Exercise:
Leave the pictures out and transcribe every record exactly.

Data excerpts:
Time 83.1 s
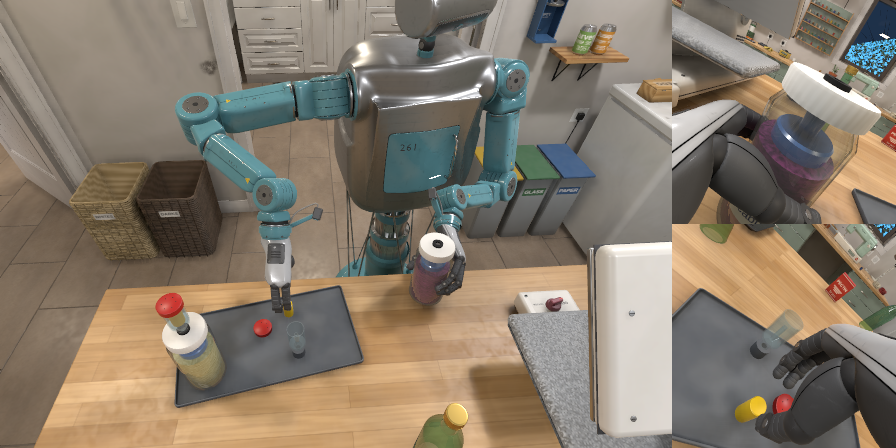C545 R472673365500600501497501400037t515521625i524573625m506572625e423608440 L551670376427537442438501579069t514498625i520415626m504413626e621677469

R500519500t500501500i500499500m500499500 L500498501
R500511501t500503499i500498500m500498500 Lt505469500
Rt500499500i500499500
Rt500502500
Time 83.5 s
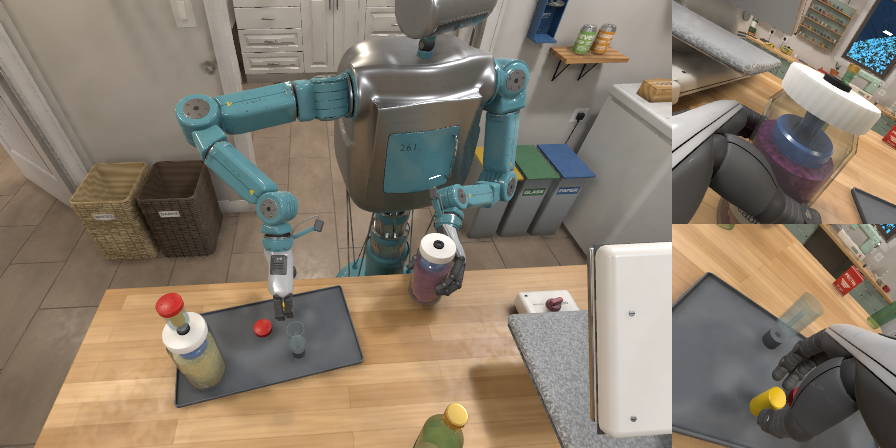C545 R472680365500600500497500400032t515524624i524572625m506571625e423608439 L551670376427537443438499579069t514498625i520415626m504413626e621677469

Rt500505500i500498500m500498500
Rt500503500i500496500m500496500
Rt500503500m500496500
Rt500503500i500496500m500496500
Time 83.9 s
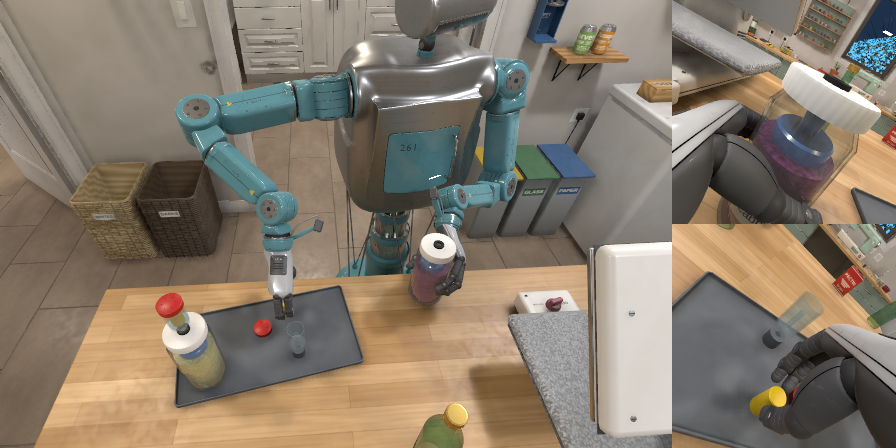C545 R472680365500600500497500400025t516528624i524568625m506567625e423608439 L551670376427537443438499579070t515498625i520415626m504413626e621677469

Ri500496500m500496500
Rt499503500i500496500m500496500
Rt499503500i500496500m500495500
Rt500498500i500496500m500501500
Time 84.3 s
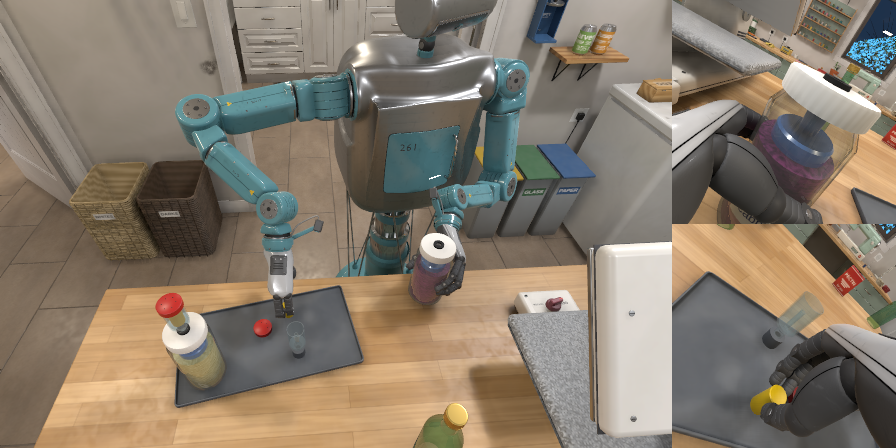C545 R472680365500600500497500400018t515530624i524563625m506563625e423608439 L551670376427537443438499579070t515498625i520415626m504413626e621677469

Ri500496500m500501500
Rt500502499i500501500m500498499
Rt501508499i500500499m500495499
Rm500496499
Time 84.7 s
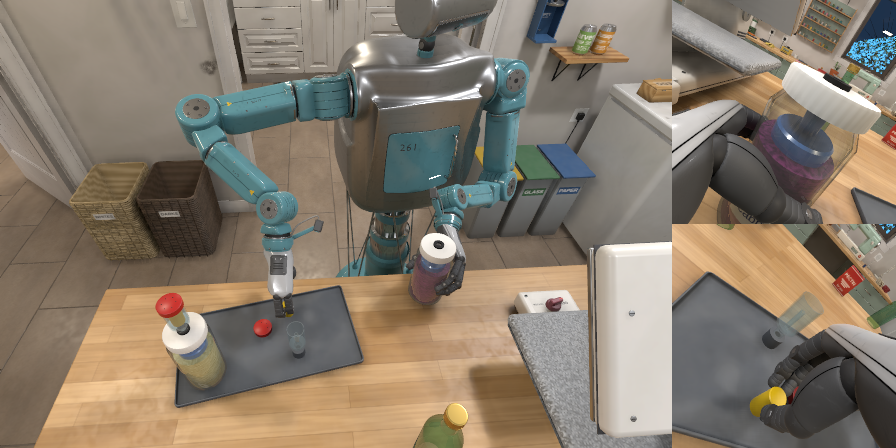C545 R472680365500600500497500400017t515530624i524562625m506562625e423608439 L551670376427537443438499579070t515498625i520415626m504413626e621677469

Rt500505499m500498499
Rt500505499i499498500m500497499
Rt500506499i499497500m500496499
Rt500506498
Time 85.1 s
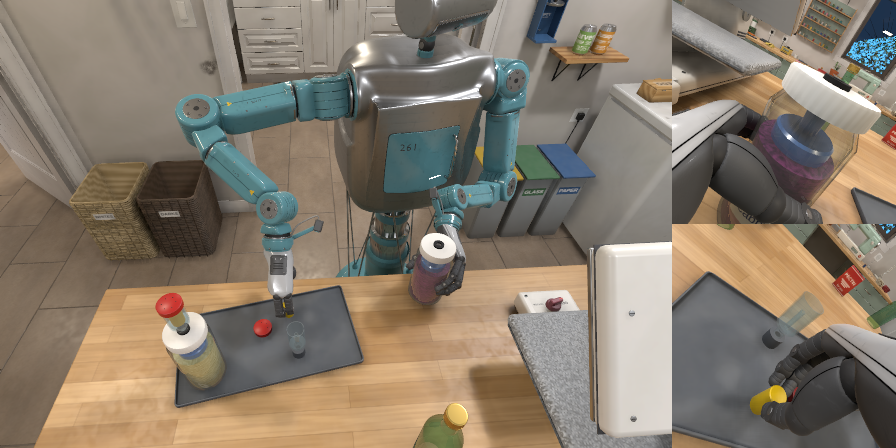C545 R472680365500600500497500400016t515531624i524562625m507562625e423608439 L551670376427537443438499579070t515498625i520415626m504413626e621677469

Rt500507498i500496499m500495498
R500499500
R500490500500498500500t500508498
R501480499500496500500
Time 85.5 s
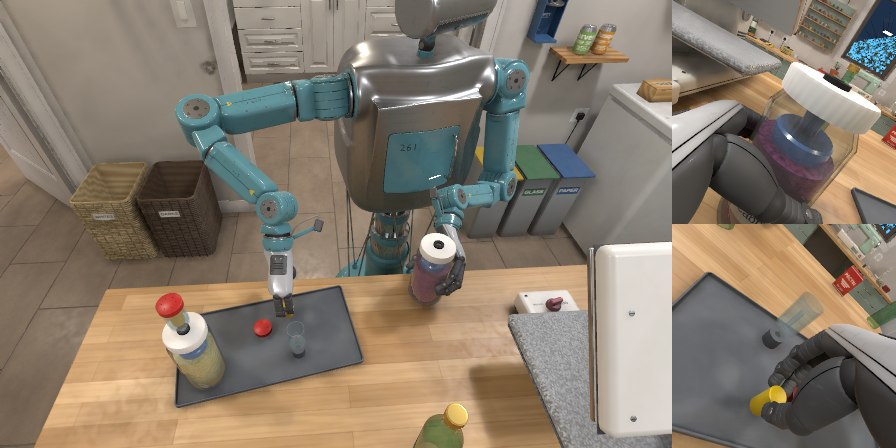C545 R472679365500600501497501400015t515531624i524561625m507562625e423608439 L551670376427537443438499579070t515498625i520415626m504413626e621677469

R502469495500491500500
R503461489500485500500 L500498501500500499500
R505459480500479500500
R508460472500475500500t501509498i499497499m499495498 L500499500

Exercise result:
Time 83.1 s
C545 R472673365500600501497501400037t515521625i524573625m506572625e423608440 L551670376427537442438501579069t514498625i520415626m504413626e621677469

R500519500t500501500i500499500m500499500 L500498501
R500511501t500503499i500498500m500498500 Lt505469500
Rt500499500i500499500
Rt500502500
Time 83.5 s
C545 R472680365500600500497500400032t515524624i524572625m506571625e423608439 L551670376427537443438499579069t514498625i520415626m504413626e621677469

Rt500505500i500498500m500498500
Rt500503500i500496500m500496500
Rt500503500m500496500
Rt500503500i500496500m500496500
Time 83.9 s
C545 R472680365500600500497500400025t516528624i524568625m506567625e423608439 L551670376427537443438499579070t515498625i520415626m504413626e621677469

Ri500496500m500496500
Rt499503500i500496500m500496500
Rt499503500i500496500m500495500
Rt500498500i500496500m500501500
Time 84.3 s
C545 R472680365500600500497500400018t515530624i524563625m506563625e423608439 L551670376427537443438499579070t515498625i520415626m504413626e621677469

Ri500496500m500501500
Rt500502499i500501500m500498499
Rt501508499i500500499m500495499
Rm500496499
Time 84.7 s
C545 R472680365500600500497500400017t515530624i524562625m506562625e423608439 L551670376427537443438499579070t515498625i520415626m504413626e621677469

Rt500505499m500498499
Rt500505499i499498500m500497499
Rt500506499i499497500m500496499
Rt500506498
Time 85.1 s
C545 R472680365500600500497500400016t515531624i524562625m507562625e423608439 L551670376427537443438499579070t515498625i520415626m504413626e621677469

Rt500507498i500496499m500495498
R500499500
R500490500500498500500t500508498
R501480499500496500500
Time 85.5 s
C545 R472679365500600501497501400015t515531624i524561625m507562625e423608439 L551670376427537443438499579070t515498625i520415626m504413626e621677469

R502469495500491500500
R503461489500485500500 L500498501500500499500
R505459480500479500500
R508460472500475500500t501509498i499497499m499495498 L500499500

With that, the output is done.